Friday, August 18, 2006

What's marginally better than drowning?

I am become a very damp girl. Seriously. I had to wring out my sundress and then hang it from the chandelier. If I had thought to spray the thing with febreze before leaving the train station, I could consider it laundered.

And this, dear writers, directors, and all other purveyors of theatre, is why you need to make good shows for me to see. Because when I have to swim back home after a Friday night opening, I really want to be able to say it was worth it.

Sorry, "Keep Ishmael," but not so much. This musical kept getting more and more irritating. At first, I was irritated by not being able to hear the words in what I suspected was a snappy, tuneful, opening number. Then I was irritated by a series of !wacky! plot turns, and then by a lot of dumb, flat literary allusions. At no point was there any evidence that anyone involved in the show knew how microphones worked. My customary intermission checking of the program was also irritating, as it revealed that the director had a good amount of experience and thus no excuse.

I'm being a little unfair. I liked the show for a good part of the first act. But the first act closer was an utter, utter train wreck. You know, busy and sluggish at the same time, smugly !wacky!, badly staged, and full of this guy shouting "SHAMU!" over and over again, which, I hate to break it to you, was less like a joke that gets funnier with repetition, and more like something embarrassing that a crazy person keeps repeating on the train. The show never recovered.

The whole thing was such a sitcom, really, completely with a disingenuous moral. "The suburbs aren't so bad." Now, I know and respect people who agree with this statement*, but I don't think the writer believes it. The entire "Naperville" flavor consisted of name-checking chain stores. Please don't have a big closing number about how wonderful Naperville is when you make it look pointless and bland. If what you really want to say is:"Naperville, marginally better than drowning," then at least have the balls to say it. It was condescending, that's what it was.

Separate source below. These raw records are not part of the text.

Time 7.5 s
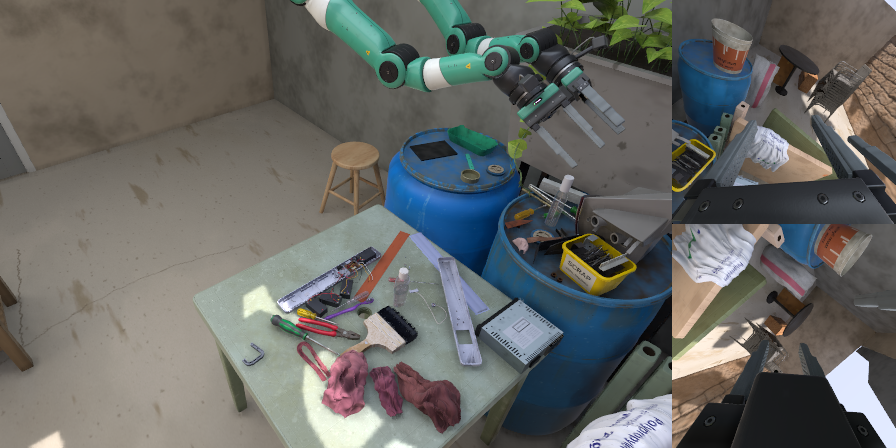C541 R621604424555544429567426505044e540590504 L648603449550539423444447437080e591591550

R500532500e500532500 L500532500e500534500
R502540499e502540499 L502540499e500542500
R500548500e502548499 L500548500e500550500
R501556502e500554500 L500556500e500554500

"Keep Ishmael" is a riff, or something, on Moby Dick. Which I never finished. Lost it on the Montrose bus 1/3 of the way through. But I know enough to fake it, and I know that "Ishmael's" engagement with the text was pointless and facile. There actually is something to be drawn from the original Ishmael's listlessness/restlessness and the mellow plight of over-educated and underemployed modern postgrads, but the show only followed that thread for a minute. Instead, it got wrapped up in this idiotic Shamu plot. Melville's mythical beastie was both a whale, and a symbol, an emotional force and a big honking mammal. The whale in "Keep Ishmael" is neither- it's nothing but a reference.

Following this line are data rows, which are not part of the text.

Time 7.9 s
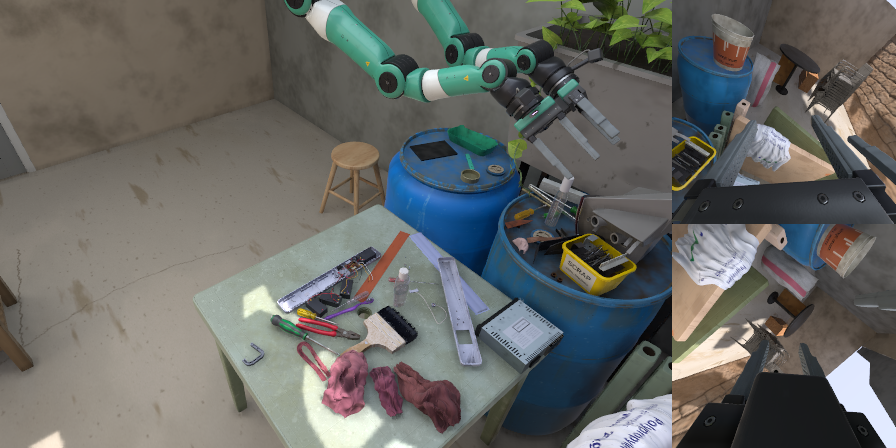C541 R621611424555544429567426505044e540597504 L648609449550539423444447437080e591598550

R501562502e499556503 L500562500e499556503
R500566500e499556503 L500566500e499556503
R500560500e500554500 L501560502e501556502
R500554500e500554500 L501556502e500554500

*Having never lived in a suburb I have no opinion.

Sunday, August 13, 2006

Save me! And hover over me with your wings!

Greetings, my pork chitlins. I am totally recovered from the serious dental surgery that turned me into a bitter, autistic hermit for nearly a month. Due warning- I'm still suffering from acute deadline-itis, and will be working under a reduced show schedule.

I suddenly have no IDEA what is happening in Chicago theatre. Ah well. Let's get back into it. But first- one of them rare touring shows.

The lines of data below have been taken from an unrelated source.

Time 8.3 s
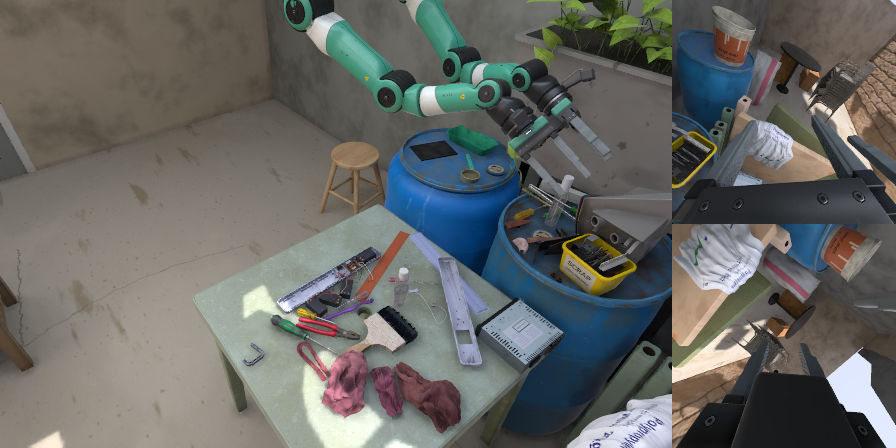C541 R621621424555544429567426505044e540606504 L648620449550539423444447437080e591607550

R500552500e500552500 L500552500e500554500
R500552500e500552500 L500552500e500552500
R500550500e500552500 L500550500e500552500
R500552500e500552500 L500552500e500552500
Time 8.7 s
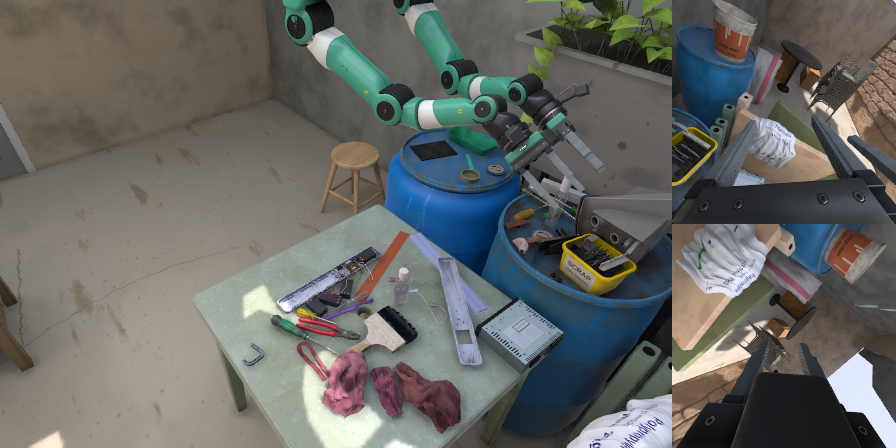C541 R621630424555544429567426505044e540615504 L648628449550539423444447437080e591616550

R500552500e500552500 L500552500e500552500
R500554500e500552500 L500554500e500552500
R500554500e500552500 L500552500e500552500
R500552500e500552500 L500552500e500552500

Today I finally returned to the Cirque de Soleil, an obsession of my childhood. I saw the first show come to Chicago when I was, what, eight? I laughed so hard my lungs hurt. I stared so hard my eyes started to ache. Yeah, the audience experience can be pretty intense when you're tichy.

And also when you're big. When a big budget touring show comes to Chicago, I tend to shrug and say "It was ok, but there are better deals in town." $20 is my upper limit with ticket prices. But Cirque... look... it's a LOT of show. A whole darn lot of show. And even if you respond badly to its artsy fantasia vibe, it will blow your mind. The Cirque won't take offense! Your mind is all it wants to blow.

The current show has a vague storyline, like all of them do: an old clown imagines his funeral procession: jugglers, acrobats and angels. The premise gives rise to some killer moments- something about an angel watching over a tightrope walker is like a bolt to my heart- but the real emotional punch is always within the acts themselves. Defiance! Achievement! Joy! Gravity is for putzes! Cirque acts often pretend to mess up, in order to pump the drama. I don't find this at all dishonest. These people make the impossible look effortless through years of unstinting effort. If they fall once, on purpose, it's only to let us see the falls upon falls that have gone before. Then they leap up, and do it perfectly- and that is real. Thank the angels above them, just out of reach, urging them higher and higher.